Smith explains that the RN serves as the point person for the patient and family and coordinates all of the elements of care, to ensure seamless delivery of care to the patient and family. The RN also coordinates a lot of the "behind the scenes" interactions with the multi-disciplinary team, to establish a consistent and standard approach to care.

 

"The nurse is the hub of care for these patients and needs to create a therapeutic relationship with the patient and the family to help them through this extremely challenging time," says Smith.

 

Jennifer and Travis Gille (left and right front, with nurse Stephanie Miller), expressed their extreme gratitude to the P5 unit staff at American Family Children's Hospital, for being the first ones to treat their daughter Anna's eating disorder as a true disease, by crafting an individualized care plan and extending that to their entire family.Stephanie Miller, BSN, RN, CPN, practices on P5 and recently cared for one particular eating disorder patient, Anna Gille, who was admitted twice for anorexia, a disease that Smith says has the highest mortality rate of any mental health diagnosis.

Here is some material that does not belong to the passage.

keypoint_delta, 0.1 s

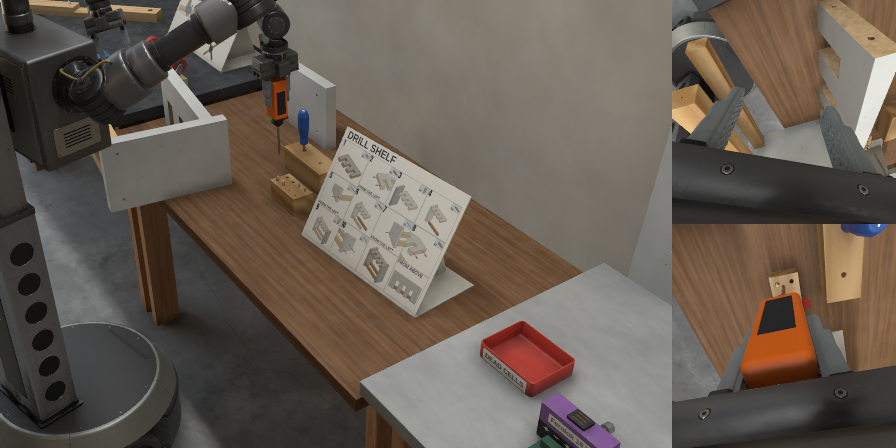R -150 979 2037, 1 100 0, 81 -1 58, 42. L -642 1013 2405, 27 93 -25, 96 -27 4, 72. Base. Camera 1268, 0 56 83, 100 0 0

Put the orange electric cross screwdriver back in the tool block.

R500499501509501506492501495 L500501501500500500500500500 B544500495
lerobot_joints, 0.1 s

In addition, Smith notes that there is also a high risk of relapse with any stressful time in the patient's life - therefore, ongoing therapy including individual, family, and nutritional therapy is essential to success.

 

"When Anna was initially admitted, her mother was so appreciative that we treated her anorexia as a real disease," Miller said. "Their family wasn't getting that response at other places. We didn't let the stigma of anorexia and mental health be part of her care."

 

Miller says that when she works with patients fighting eating disorders, she often tries to find ways to connect with them, to look beyond the disease and get to know the person.

 

"It wasn't long after meeting Anna that I saw past the meals being refused and the high anxiety during nutrition discussions to discover a kind-hearted girl," Miller said. "As we built trust in each other and created a therapeutic bond, Anna was able to talk to me about her passions and feelings. Some days were harder than others, but with the trusting relationship Anna and I established, we were able to find ways to make the days less difficult."

 

Miller explains that as meals and calories increase in the patient's plan of care, the anxiety and distress do, as well.

 

"Eating disorders can make it difficult for patients to understand that the medical team is trying to help them and that nutrition is what their bodies need," Miller continued. "During this time, a trusting relationship is especially important. As tube feedings would run, Anna would paint my nails or we would play games to make the time pass. The protocol is very specific and regimented, but when it was allowed, we were able to find things to do that Anna enjoyed - such as getting her hair done, playing the piano, or going to see the Pet Pals therapy dogs."

 

"It was wonderful to learn what a fighter Anna is and to watch her progress while taking care of her," Miller said.

 

Anna's mom, Jennifer, shared the gratitude that she, Anna and their entire family felt about the care Anna received.

 

"We cannot say enough about the phenomenal care our daughter and family received at American Family Children's Hospital," Jennifer Gille said. "The entire care team collaboratively developed an individualized plan to most effectively help our daughter. They listened, they cared, they changed the plan when it was not working and they kept strategizing a plan to be effective. We always felt the support and the concern for each one of us and truly believe that our daughter is still with us today because of the knowledgeable, dedicated team for which we are forever grateful."